Seitdem läuft leider nichts mehr. Er war nun bei 5 Unternehmen angestellt und ist nie durch die Probezeit gekommen. Teilweise lag es an seiner Unpünktlichkeit, teilweise weil er zu faul war und manchmal ohne genannten Grund. Ich habe versucht über die Agentur oder den Fachbereich Jugend und Soziales an Hilfe zu kommen. Bisher mit nur wenig Erfolg.

Leider sind meine Eltern zeitlich ,genau wie ich, eingebunden, sodass er zu Hause rumsitzt und nichts tut. Wir haben ihn versucht durch Projekte an die Hausarbeit zu leiten. Nachhaltig war jedoch nichts. Er hat kein Gefühl für Ordnung oder Tatendrang, wenn es darum geht etwas zu Putzen, zu Kochen oder sich um einen Job zu kümmern.
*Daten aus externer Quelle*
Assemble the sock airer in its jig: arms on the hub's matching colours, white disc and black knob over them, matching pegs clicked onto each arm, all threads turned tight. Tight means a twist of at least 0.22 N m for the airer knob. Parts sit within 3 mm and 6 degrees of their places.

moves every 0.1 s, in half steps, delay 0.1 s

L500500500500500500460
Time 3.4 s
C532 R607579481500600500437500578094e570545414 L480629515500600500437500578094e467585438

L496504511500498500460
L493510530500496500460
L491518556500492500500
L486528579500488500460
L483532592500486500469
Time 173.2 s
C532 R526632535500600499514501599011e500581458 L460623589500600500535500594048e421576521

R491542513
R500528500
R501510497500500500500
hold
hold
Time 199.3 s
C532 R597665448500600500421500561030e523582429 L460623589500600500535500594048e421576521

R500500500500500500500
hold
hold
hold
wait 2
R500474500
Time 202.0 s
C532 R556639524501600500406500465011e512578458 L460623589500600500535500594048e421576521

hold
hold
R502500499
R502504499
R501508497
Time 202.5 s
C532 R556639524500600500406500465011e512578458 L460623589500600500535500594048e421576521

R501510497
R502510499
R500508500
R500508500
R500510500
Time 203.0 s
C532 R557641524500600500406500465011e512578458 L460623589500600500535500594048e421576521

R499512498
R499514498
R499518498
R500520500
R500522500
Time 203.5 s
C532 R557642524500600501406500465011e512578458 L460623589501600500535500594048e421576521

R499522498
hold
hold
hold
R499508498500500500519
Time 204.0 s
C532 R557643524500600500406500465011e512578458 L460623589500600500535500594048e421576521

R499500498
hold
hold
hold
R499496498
Wenn ich ihm jedoch einen Job besorgt habe, gibt er sein Bestes. Leider reicht dies bei vielen Unternehmen nicht.

Was kann ich noch machen? Ich habe nun an eine Umschulung oder eine weitere Ausbildung gedacht..zum Glück kann er noch zu Hause wohnen. Besonders wichtig ist es, dass er stets Krankenversichert ist. Die Agentur hat ihm nach seiner letzten Kündigung erst in 2 Monaten den nächsten Beratungstermin angeboten, bei der selben Beraterin, die bisher völlig ohne Erfolg vermittelt hat. Gibt es Möglichkeiten die Beratung zu wechseln, oder an einen schnelleren Termin zu kommen?

Gibt es Fördermöglichkeiten? Beruflicher oder finanzieller Art? Da ihm nie eine Behinderung attestiert wurde, finde ich kaum Informationen zu Fördermöglichkeiten. Durch seine Lernschwäche fällt es Ihm schwer sich Dinge beim ersten Mal zu merken. Oft benötigt er mehrere Anläufe, was dazu führt, dass Unternehmen ihn für "zu doof" einstufen. Kennt vielleicht jemand Unternehmen, die gerade auf solche Krankheiten eingestellt sind?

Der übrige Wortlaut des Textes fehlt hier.